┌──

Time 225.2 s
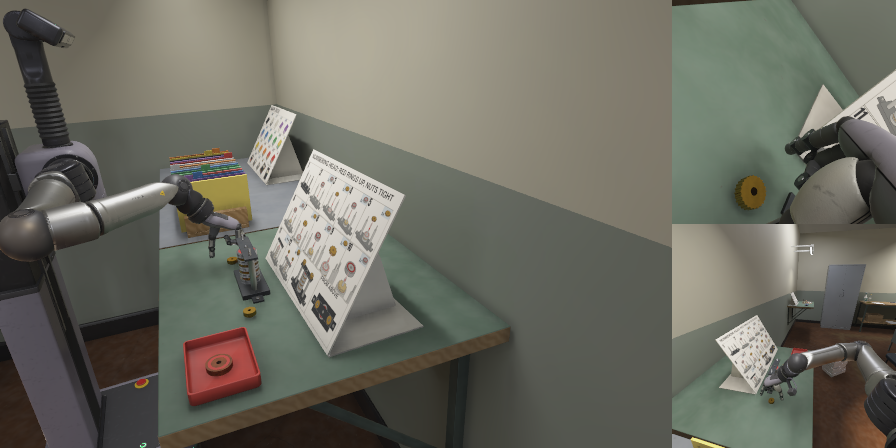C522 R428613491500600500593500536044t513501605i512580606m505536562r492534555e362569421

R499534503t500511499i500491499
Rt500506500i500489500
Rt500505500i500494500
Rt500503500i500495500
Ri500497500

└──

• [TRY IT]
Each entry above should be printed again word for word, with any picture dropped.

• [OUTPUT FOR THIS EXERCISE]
Time 225.2 s
C522 R428613491500600500593500536044t513501605i512580606m505536562r492534555e362569421

R499534503t500511499i500491499
Rt500506500i500489500
Rt500505500i500494500
Rt500503500i500495500
Ri500497500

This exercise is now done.